Quando entendemos que a contágio se espalhou um pouco mais desde os primeiros 28 dias, porém continua contido e o resto do mundo revolveu esquecer daquela parte do planeta, como reforça a presença de um soldado forasteiro, que ao contrário dos nativos, não parou no tempo e utiliza referências modernas que os mais novos não conseguem compreender, resta descobrir como os infectados resistem às limitações da própria doença depois de tanto tempo. Os criadores do primeiro filme não negam que o período de incubação seja curto para muitos contaminados, já que os vemos por toda a história, só que em uma quantidade que possibilita o combate; mas devem também ter considerado a paciente 1.2 do segundo filme e a condição genética dela, para justificar alguma espécie de mutação na segunda onda de contaminações, que gerou “zumbis” mais evoluídos. É a primeira vez que temos categorias distintas para os vilões, possível somente pela longa espera por uma sequência nesta franquia, com o fator tempo se manifestando de modos diferentes em corpos adoecidos diferentes. Temos os lentos rastejantes que consomem tudo o que encontram, desviando do maior atrativo destas histórias, sem perder o potencial ameaçador. Temos os mais mortos do que vivos, que irão desaparecer em dias e temos também as versões premium dos contagiados, que estão carregando o vírus de maneira surpreendente e assustadora, somente há alguns passos de distância de serem considerados primitivos comuns. Até hierarquia existe entre estes últimos exemplos mencionados e um dos líderes é do tipo que gera impacto no público, pela digamos, grandiosidade de sua personalidade. 

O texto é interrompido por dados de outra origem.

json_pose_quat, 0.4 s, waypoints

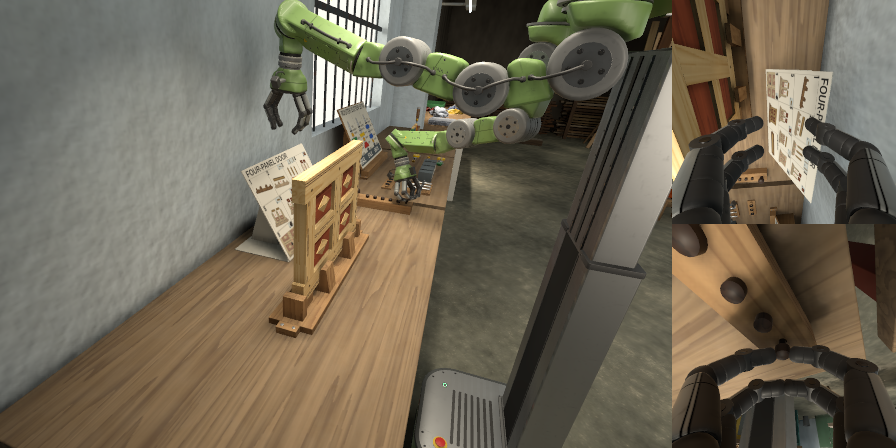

O modo como a narrativa se apresenta, é bastante incomum. Como foi mencionado antes, nem tudo são rosas fétidas e ensanguentadas neste filme de terror, que esperamos tanto tempo para ver. É como se estivéssemos diante dos três primeiros de seis ou oito capítulos de uma minissérie e não um filme normal, sem que este fato tenha sido previamente acordado entre as partes… produção e audiência, para ser esclarecido somente quando percebemos que personagens ganham e perdem destaque, dependendo do episódio (ou no caso, na parte específica da história). De qualquer forma, a direção de Boyle é mais do que competente para fazer uma transição entre protagonistas, quando o seguinte permanece tão interessante quanto o anterior, enriquecendo uma história cheia de elementos a serem estudados pelo público, depois que as luzes da sala do cinema se acendem. Sai o pai, entra a mãe (Jodie Comer, maravilhosa), para a nossa estranheza à princípio e depois para abençoar o roteiro, quando eu achava (e eu preciso parar de achismos) que ela seria completamente desperdiçada em uma cama por toda a história. O mais interessante, é que ela não vem para assumir o papel de responsável pelo menino, pela porção do filme em que acompanhamos sua presença com admiração e tensão. É para que ela sempre esteja ao lado de Spike, que o jovem desbravador se aventura pela floresta contaminada, em busca de uma lenda criada por sintomas clássicos de isolamento e medo. A história é ampla, mas a jornada é toda daquele que nasceu em uma parte do mundo que se recusa a morrer. Eu mal posso esperar para ver o menino crescer.